Mustafa Ekmekçi'yi Beklerken

Mustafa Gazalcı (Eğitimci - CHP Parti Meclisi Üyesi)

Helikopterle Ankara'dan Konya'nın Hadim ilçesine Bağbozumu ve Kültür Şenliği'ne gidiyoruz. Tarih, 26 Eylül 1992...

Helikopterde Hadimli olan, gazeteci Mustafa Ekmekçi de var. Konya'nın düz ovasını geçtikten sonra dağlık tepelik, vadilerin kapladığı Toroslara geldik. Hadim 1500 m. yükseklikte, ilginç bir arazi yapısına sahip. İner inmez soğuk hava kendisini hemen hissettirdi. Törenler yapıldı, sonra 30-40 km. ötedeki Göksu Şelalesi'ne gidildi. Göksu, değişik bir şelale. Tepeden akmıyor. Siz şelaleye tepeden bakıyorsunuz. Düzlükte akarken birden büyük bir oyuğa dökülüyor. Şelalenin bulunduğu yerde henüz çevre düzenlemesi yapılmamış.

Dönüş için helikopterin yanına geldik. Herkes tamam, Ekmekçi eksik. Beklemeye başladık. Hava soğuk. Yağmur yağacak gibi bulutlu. Ekmekçi görünürlerde yok. Başta Belediye Başkanı olmak üzere hepsi: "Efendim siz gidin, biz Ekmekçi'yi konuk ederiz, ya da göndeririz" dediler.

Erdal İnönü: "Olmaz, birlikte geldik, birlikte döneriz" dedi.

Gözlerimiz yollarda. O anda uzaktan bize doğru hızla şapkalı birisi geliyordu. Genel Başkan "Ha, işte geliyor" dedi.

Ama az sonra yaklaşan kişinin Ekmekçi olmadığı anlaşıldı. Bir ilçe başkanımızdı.

Erdal İnönü : "Şapkası benziyor diye Ekmekçi'nin yerine gelen ilçe başkanımızı götürsek olmaz tabii" dedi. Güldük.

Hava, iyice soğudu. Biz de, uğurlamaya gelenler de üşüdük. Erdal İnönü, "Siz gidin, biz helikopterde bekleyelim" dedi.

Tokalaştık, helikopterde beklemeye başladık.

Tahminler yapılmaya başlandı: "Acaba şelaleden herkes döndü, o araba mı bulamadı?", "Yoksa memleketi olduğu için gitmeyip bir iki gün kalacak mı?", "Öteki gazetecilerle birlikte kara yoluyla mı döndü?", "Helikopterle havadan arasak mı?"
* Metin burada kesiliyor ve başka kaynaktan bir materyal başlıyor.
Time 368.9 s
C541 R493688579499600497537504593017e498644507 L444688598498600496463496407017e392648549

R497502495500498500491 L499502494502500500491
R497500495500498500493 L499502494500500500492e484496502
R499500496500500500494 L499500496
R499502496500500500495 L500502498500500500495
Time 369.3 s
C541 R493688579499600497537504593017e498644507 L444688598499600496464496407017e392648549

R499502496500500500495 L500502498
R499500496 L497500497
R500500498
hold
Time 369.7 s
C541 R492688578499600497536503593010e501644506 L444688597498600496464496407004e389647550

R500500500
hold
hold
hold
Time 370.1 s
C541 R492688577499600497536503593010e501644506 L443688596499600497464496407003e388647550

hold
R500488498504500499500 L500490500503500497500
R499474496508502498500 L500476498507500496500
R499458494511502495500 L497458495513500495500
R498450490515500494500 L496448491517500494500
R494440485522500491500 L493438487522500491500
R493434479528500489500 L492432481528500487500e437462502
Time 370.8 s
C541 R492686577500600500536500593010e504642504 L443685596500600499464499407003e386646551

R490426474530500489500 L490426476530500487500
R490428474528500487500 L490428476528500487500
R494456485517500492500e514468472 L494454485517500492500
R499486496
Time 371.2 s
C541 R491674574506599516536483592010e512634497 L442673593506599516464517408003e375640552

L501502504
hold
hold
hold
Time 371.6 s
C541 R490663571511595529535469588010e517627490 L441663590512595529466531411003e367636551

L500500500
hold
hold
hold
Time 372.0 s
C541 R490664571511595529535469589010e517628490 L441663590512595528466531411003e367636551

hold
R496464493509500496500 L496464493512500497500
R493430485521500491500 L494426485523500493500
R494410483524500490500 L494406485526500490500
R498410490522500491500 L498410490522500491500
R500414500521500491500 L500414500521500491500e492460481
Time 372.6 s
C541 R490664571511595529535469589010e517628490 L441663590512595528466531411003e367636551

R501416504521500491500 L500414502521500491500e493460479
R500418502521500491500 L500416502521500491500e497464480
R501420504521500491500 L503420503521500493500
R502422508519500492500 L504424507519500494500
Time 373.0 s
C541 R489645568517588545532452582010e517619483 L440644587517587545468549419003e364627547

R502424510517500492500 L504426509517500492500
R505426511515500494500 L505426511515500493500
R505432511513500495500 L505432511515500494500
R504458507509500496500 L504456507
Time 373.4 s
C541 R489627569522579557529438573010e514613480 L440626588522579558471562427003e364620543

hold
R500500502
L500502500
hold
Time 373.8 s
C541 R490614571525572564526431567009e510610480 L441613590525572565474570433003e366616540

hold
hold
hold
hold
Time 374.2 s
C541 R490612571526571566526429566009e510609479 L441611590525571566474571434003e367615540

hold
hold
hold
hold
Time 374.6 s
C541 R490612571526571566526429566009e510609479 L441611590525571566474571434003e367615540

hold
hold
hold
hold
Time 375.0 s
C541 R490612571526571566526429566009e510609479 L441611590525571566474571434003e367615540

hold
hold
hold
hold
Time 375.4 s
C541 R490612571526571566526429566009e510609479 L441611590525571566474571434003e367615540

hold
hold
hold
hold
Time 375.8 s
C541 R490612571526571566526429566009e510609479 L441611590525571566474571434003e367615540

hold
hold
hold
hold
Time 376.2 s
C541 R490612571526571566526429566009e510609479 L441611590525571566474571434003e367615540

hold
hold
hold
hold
Beklemeyi sürdürüyoruz. Hava kararacak diye de korkuyoruz.

Saatlere bakılıyor.

Sonunda Ekmekçi'nin gevrek gülüşü duyuldu. "Hah, geldi!" diye herkes sevindi.

Ekmekçi: "Biliyordum beni bırakıp gitmeyeceğinizi. Rahmetli babanız İsmet İnönü de kimseyi yarı yolda bırakmazdı" dedi.

Aynı zamanda geç kaldığı için özür diledi. "Birlikte olduğumuz arkadaşlar suyun kaynağını görmek istediler. Ben de konuk olduğum için onlara hayır diyemedim" dedi.

Kimse bir şey söylemedi.

Helikopter havalandı.

Erdal İnönü çantasından bir defter çıkardı, fizik problemleri çözmeye başladı.